The answer is: ln(sqrt2+1).
The lenght of a function written in cartesian coordinates is:
L=int_a^bsqrt(1+[f'(x)]^2)dx.
So:
y'=1/cosx*(-sinx)
Than:
L=int_0^(pi/4)sqrt(1+sin^2x/cos^2x)dx=int_0^(pi/4)sqrt((cos^2x+sin^2x)/cos^2x)dx=
=int_0^(pi/4)sqrt(1/cos^2x)dx=int_0^(pi/4)1/cosxdx=(1)
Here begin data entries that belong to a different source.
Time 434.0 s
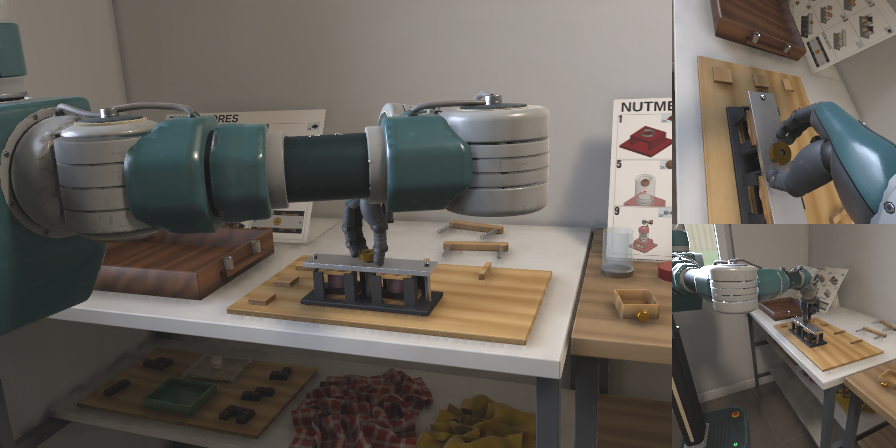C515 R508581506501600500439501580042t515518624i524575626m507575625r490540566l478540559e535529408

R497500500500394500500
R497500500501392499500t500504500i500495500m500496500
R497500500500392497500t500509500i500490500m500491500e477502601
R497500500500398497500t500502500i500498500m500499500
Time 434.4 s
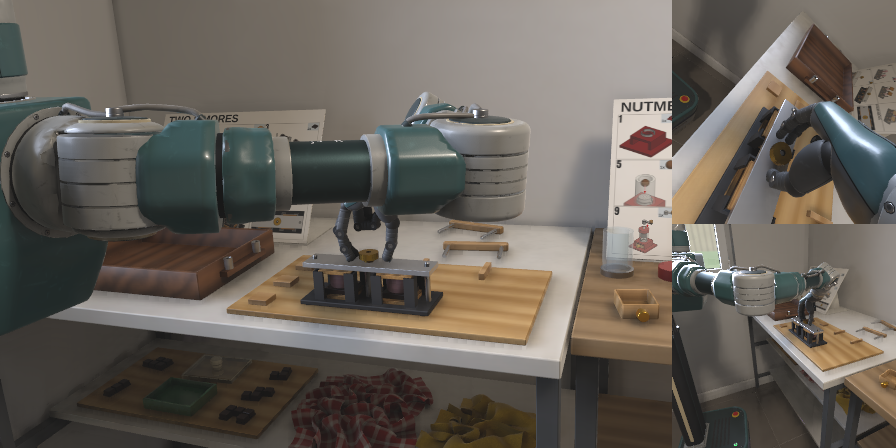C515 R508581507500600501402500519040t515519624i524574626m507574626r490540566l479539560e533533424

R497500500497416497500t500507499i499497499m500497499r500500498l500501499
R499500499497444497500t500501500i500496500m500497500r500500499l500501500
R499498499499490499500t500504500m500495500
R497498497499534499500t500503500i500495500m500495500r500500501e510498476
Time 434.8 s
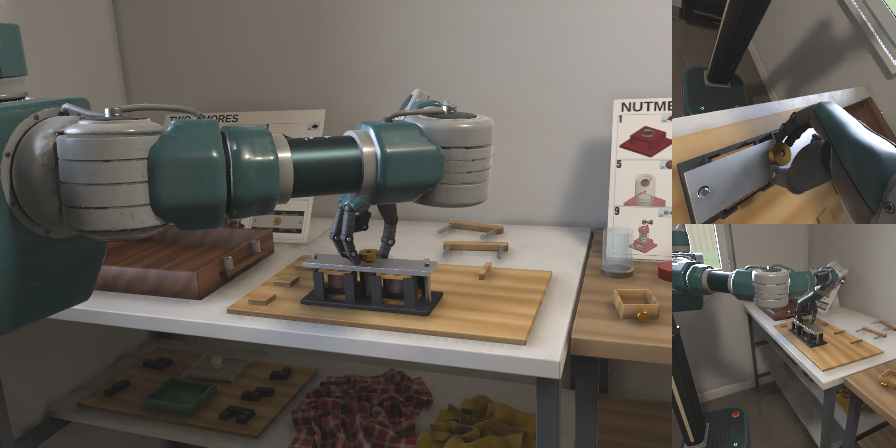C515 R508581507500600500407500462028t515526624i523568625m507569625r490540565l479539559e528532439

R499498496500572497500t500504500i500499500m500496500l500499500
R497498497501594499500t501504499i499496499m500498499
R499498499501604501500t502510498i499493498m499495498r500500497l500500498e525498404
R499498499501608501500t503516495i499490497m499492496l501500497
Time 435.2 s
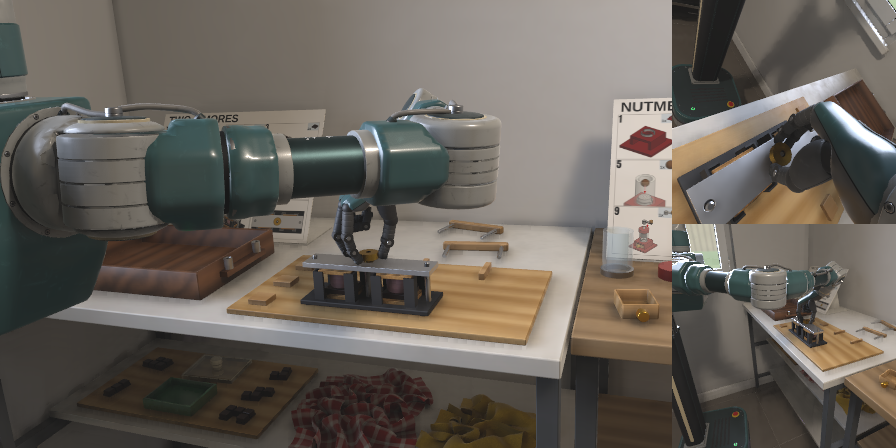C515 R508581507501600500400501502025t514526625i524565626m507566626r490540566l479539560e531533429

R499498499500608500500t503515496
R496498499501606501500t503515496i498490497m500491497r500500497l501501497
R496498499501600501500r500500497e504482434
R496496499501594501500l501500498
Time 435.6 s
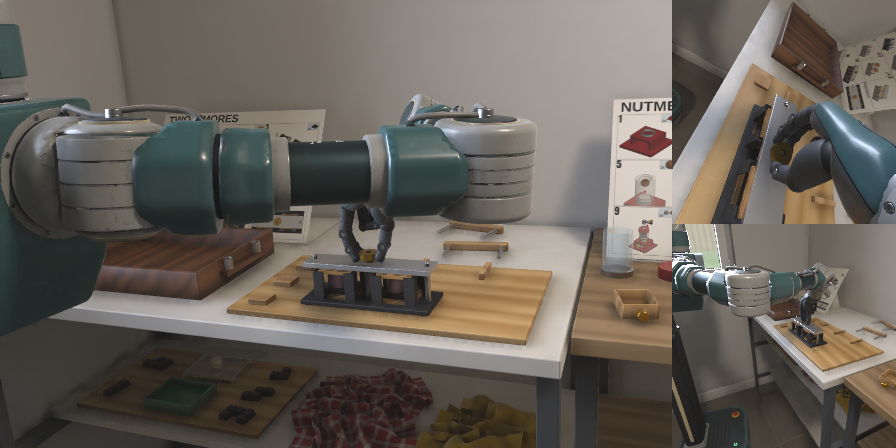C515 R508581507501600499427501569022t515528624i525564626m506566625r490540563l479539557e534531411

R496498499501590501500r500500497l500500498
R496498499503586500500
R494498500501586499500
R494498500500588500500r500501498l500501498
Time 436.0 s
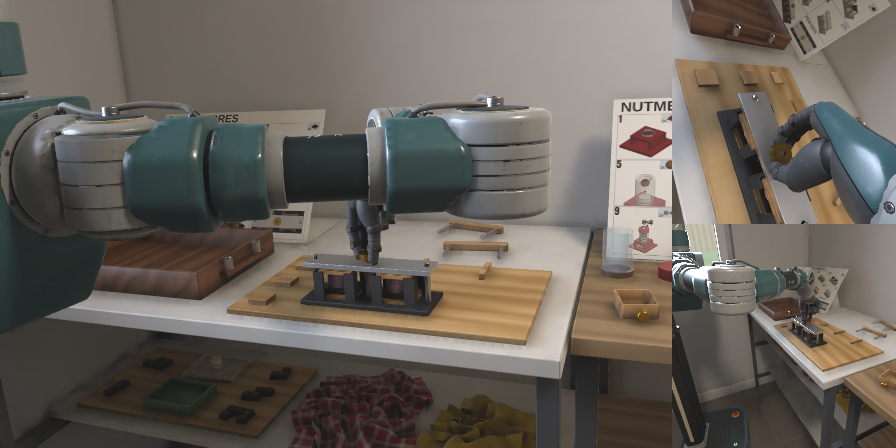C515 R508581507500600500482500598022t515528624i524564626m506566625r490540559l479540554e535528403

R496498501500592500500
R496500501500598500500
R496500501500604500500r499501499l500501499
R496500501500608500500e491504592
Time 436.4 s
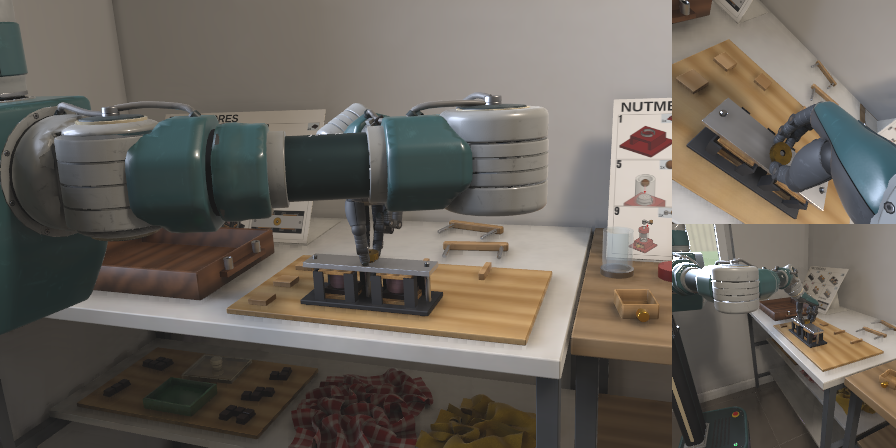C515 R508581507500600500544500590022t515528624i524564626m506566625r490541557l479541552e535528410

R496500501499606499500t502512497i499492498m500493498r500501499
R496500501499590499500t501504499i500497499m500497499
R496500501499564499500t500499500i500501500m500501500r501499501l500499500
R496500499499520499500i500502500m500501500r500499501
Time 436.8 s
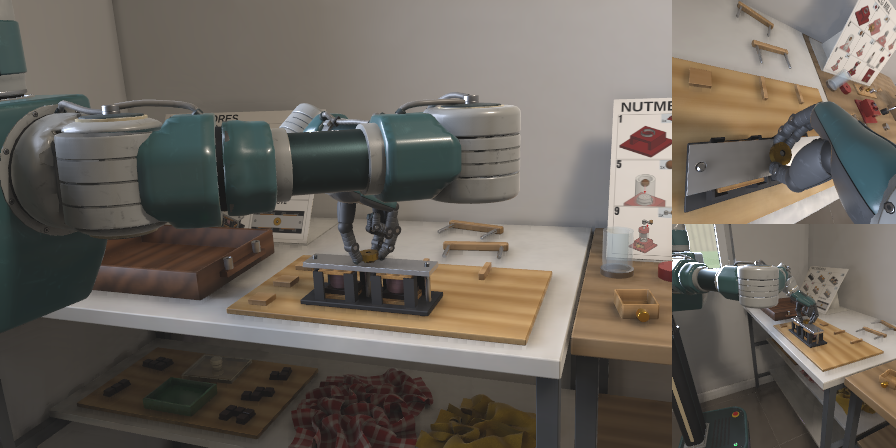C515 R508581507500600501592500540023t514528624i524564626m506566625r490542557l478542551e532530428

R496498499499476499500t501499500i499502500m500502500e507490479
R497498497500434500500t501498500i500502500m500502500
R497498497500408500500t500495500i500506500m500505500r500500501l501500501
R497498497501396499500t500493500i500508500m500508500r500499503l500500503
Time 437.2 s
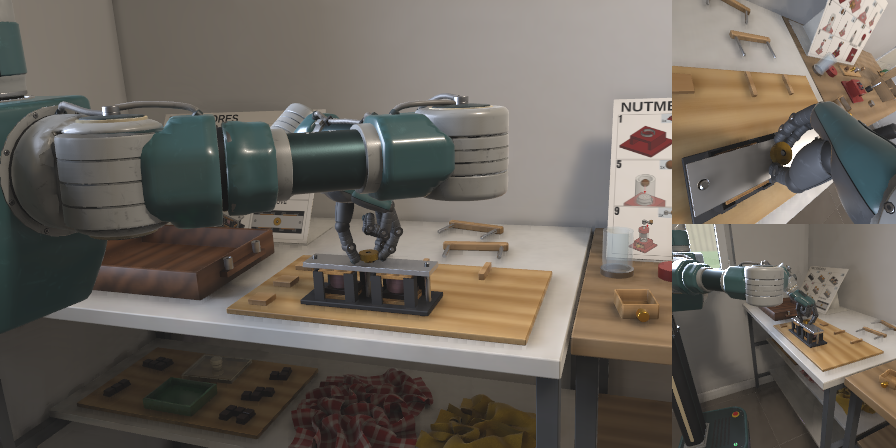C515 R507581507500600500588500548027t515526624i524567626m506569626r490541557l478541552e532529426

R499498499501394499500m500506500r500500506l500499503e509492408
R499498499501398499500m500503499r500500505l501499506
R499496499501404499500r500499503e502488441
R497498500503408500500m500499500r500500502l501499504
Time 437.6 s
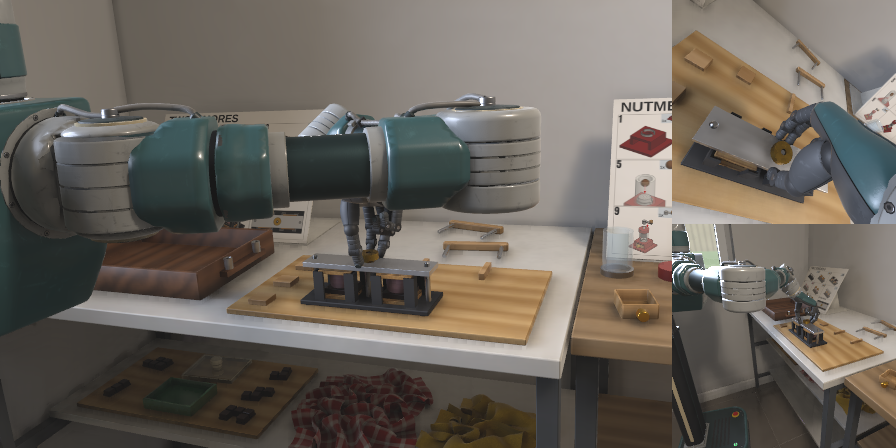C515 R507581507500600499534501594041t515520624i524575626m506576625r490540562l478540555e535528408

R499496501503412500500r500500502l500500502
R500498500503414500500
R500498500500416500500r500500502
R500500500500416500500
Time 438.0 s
Now we have to make a substituition (with tangent half-angle formulae):
t=tan(x/2)rArrx/2=arctantrArrx=2arctanxrArr
dx=2/(1+t^2)dt,
and
if x=0 than t=tan0=0
if x=pi/4 than, for the half angle-formula,
t=tan(pi/8)=sin(pi/4)/(1+cos(pi/4))=(sqrt2/2)/(1+sqrt2/2)=
=(sqrt2/2)/((2+sqrt2)/2)=sqrt2/2*2/(2+sqrt2)=sqrt2/(2+sqrt2)=
sqrt2/(2+sqrt2)*(2-sqrt2)/(2-sqrt2)=(2sqrt2-2)/(4-2)=(2(sqrt2-1))/2=
=sqrt2-1
So, remembering that cosx=(1-t^2)/(1+t^2):
(1)=int_0^(sqrt2-1)1/((1-t^2)/(1+t^2))*2/(1+t^2)dt=
=2int_0^(sqrt2-1)1/(1-t^2)dt=(2)
1/((1-t)(1+t))=A/(1-t)+B/(1+t)=(A(1+t)+B(1-t))/((1-t)(1+t))
and two polynomials (1 on the left and [A(1+t)+B(1-t)] on the right) are identical if they assume the same values at the same values of t:
If t=1 then 1=2ArArrA=1/2;
If t=-1 then 1=2BrArrB=1/2.
So:
(2)=2int_0^(sqrt2-1)((1/2)/(1-t)+(1/2)/(1+t))dt=
=2*1/2int_0^(sqrt2-1)(1/(1-t)+1/(1+t))dt=
=int_0^(sqrt2-1)(-(-1)/(1-t)+1/(1+t))dt=[-ln|1-t|+ln|1+t|]_0^(sqrt2-1)=
=[-ln|1-(sqrt2-1)|+ln|1+(sqrt2-1)|-(ln|1-0|+ln|1+0|]=
=-ln(2-sqrt2)+ln(sqrt2)=ln(sqrt2/(2-sqrt2))=
=ln((sqrt2)/(2-sqrt2)*(2+sqrt2)/(2+sqrt2))=
=ln((2sqrt2+2)/(4-2))=ln((2(sqrt2+1))/2)=ln(sqrt2+1).